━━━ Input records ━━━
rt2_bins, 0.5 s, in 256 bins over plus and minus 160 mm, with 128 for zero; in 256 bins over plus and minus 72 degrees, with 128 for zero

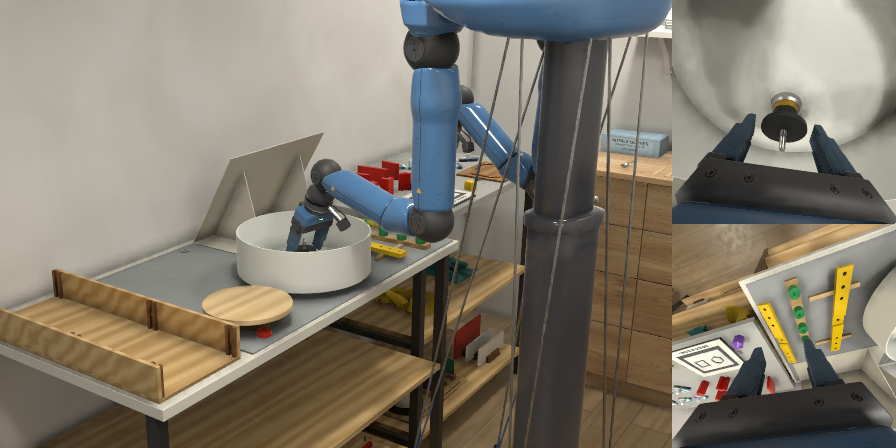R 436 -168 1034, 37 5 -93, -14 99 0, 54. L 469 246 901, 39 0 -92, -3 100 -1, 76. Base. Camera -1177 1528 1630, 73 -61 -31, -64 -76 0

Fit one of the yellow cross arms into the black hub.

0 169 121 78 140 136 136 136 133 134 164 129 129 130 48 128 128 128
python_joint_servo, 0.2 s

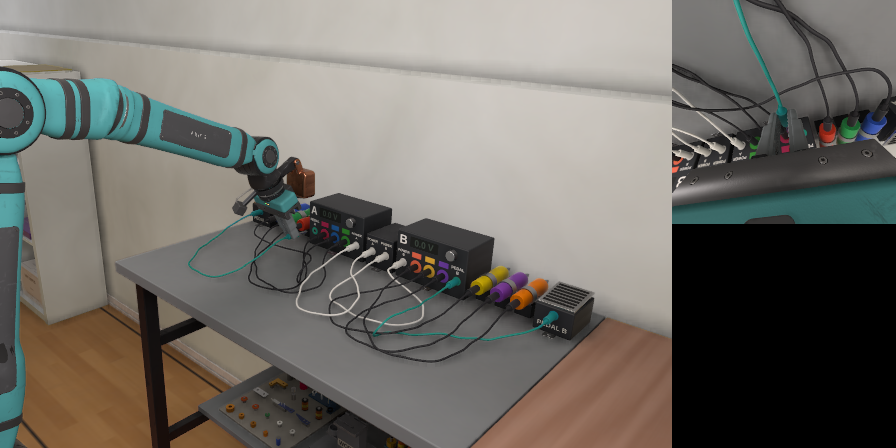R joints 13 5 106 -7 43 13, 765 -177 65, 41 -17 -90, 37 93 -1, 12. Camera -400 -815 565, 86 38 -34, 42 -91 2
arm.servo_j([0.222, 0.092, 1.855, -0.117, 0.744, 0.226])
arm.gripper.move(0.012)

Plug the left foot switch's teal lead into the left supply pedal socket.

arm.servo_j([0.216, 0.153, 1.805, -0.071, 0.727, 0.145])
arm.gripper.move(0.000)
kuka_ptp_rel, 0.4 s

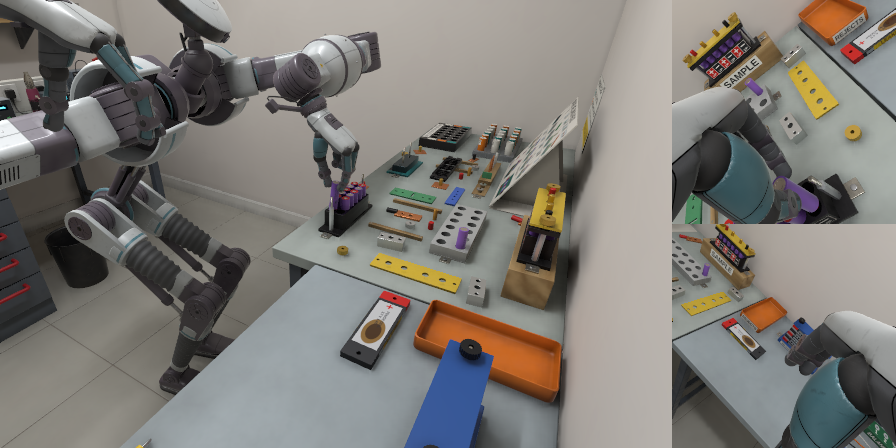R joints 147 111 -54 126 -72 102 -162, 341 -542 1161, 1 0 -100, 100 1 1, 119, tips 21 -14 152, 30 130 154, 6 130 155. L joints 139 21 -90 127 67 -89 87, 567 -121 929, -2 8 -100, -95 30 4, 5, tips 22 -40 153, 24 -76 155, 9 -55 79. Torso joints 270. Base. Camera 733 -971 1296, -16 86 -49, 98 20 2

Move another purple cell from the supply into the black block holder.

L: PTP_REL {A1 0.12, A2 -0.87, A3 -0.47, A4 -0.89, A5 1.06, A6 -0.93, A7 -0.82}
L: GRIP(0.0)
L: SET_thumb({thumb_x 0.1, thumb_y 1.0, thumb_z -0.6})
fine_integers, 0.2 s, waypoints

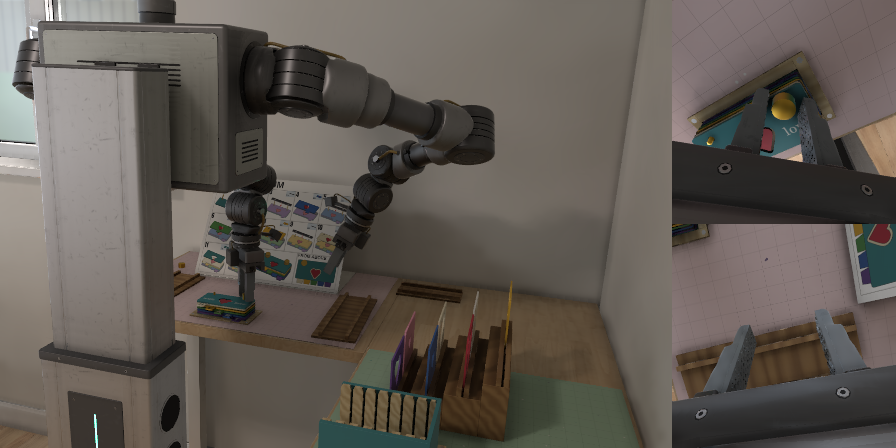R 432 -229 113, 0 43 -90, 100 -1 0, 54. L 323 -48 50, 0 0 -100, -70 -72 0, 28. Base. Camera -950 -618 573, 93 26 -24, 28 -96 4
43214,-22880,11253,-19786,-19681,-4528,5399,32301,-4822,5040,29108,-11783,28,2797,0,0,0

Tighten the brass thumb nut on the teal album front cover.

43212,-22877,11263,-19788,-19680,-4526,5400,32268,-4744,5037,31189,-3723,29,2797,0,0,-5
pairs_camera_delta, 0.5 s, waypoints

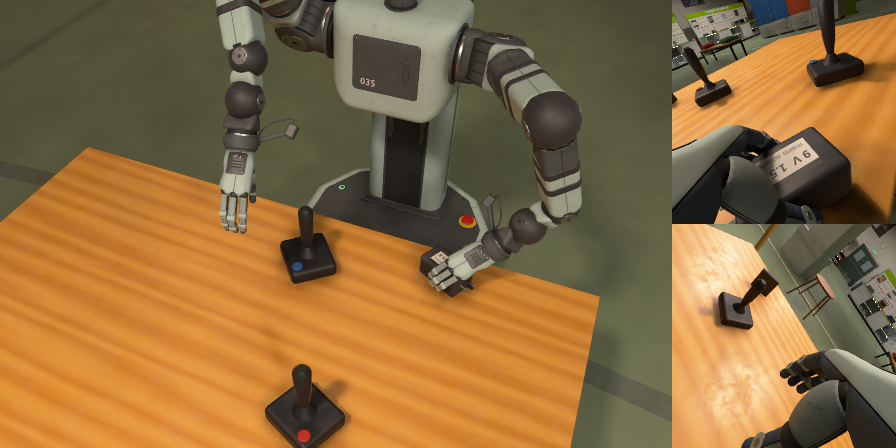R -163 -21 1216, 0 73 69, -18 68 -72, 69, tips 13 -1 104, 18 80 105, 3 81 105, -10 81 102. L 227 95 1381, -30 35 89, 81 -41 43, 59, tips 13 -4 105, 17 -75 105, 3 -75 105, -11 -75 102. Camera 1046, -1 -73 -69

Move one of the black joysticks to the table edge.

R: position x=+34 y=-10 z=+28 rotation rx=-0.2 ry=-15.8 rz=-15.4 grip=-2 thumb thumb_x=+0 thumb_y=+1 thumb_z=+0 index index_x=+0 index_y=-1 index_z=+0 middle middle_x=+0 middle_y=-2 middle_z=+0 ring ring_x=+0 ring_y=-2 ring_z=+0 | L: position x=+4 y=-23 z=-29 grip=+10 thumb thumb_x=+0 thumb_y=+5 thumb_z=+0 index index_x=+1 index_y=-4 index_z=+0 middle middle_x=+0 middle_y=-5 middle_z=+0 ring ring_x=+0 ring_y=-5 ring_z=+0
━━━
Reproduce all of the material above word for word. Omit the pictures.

rt2_bins, 0.5 s, in 256 bins over plus and minus 160 mm, with 128 for zero; in 256 bins over plus and minus 72 degrees, with 128 for zero

R 436 -168 1034, 37 5 -93, -14 99 0, 54. L 469 246 901, 39 0 -92, -3 100 -1, 76. Base. Camera -1177 1528 1630, 73 -61 -31, -64 -76 0

Fit one of the yellow cross arms into the black hub.

0 169 121 78 140 136 136 136 133 134 164 129 129 130 48 128 128 128
python_joint_servo, 0.2 s

R joints 13 5 106 -7 43 13, 765 -177 65, 41 -17 -90, 37 93 -1, 12. Camera -400 -815 565, 86 38 -34, 42 -91 2
arm.servo_j([0.222, 0.092, 1.855, -0.117, 0.744, 0.226])
arm.gripper.move(0.012)

Plug the left foot switch's teal lead into the left supply pedal socket.

arm.servo_j([0.216, 0.153, 1.805, -0.071, 0.727, 0.145])
arm.gripper.move(0.000)
kuka_ptp_rel, 0.4 s

R joints 147 111 -54 126 -72 102 -162, 341 -542 1161, 1 0 -100, 100 1 1, 119, tips 21 -14 152, 30 130 154, 6 130 155. L joints 139 21 -90 127 67 -89 87, 567 -121 929, -2 8 -100, -95 30 4, 5, tips 22 -40 153, 24 -76 155, 9 -55 79. Torso joints 270. Base. Camera 733 -971 1296, -16 86 -49, 98 20 2

Move another purple cell from the supply into the black block holder.

L: PTP_REL {A1 0.12, A2 -0.87, A3 -0.47, A4 -0.89, A5 1.06, A6 -0.93, A7 -0.82}
L: GRIP(0.0)
L: SET_thumb({thumb_x 0.1, thumb_y 1.0, thumb_z -0.6})
fine_integers, 0.2 s, waypoints

R 432 -229 113, 0 43 -90, 100 -1 0, 54. L 323 -48 50, 0 0 -100, -70 -72 0, 28. Base. Camera -950 -618 573, 93 26 -24, 28 -96 4
43214,-22880,11253,-19786,-19681,-4528,5399,32301,-4822,5040,29108,-11783,28,2797,0,0,0

Tighten the brass thumb nut on the teal album front cover.

43212,-22877,11263,-19788,-19680,-4526,5400,32268,-4744,5037,31189,-3723,29,2797,0,0,-5
pairs_camera_delta, 0.5 s, waypoints

R -163 -21 1216, 0 73 69, -18 68 -72, 69, tips 13 -1 104, 18 80 105, 3 81 105, -10 81 102. L 227 95 1381, -30 35 89, 81 -41 43, 59, tips 13 -4 105, 17 -75 105, 3 -75 105, -11 -75 102. Camera 1046, -1 -73 -69

Move one of the black joysticks to the table edge.

R: position x=+34 y=-10 z=+28 rotation rx=-0.2 ry=-15.8 rz=-15.4 grip=-2 thumb thumb_x=+0 thumb_y=+1 thumb_z=+0 index index_x=+0 index_y=-1 index_z=+0 middle middle_x=+0 middle_y=-2 middle_z=+0 ring ring_x=+0 ring_y=-2 ring_z=+0 | L: position x=+4 y=-23 z=-29 grip=+10 thumb thumb_x=+0 thumb_y=+5 thumb_z=+0 index index_x=+1 index_y=-4 index_z=+0 middle middle_x=+0 middle_y=-5 middle_z=+0 ring ring_x=+0 ring_y=-5 ring_z=+0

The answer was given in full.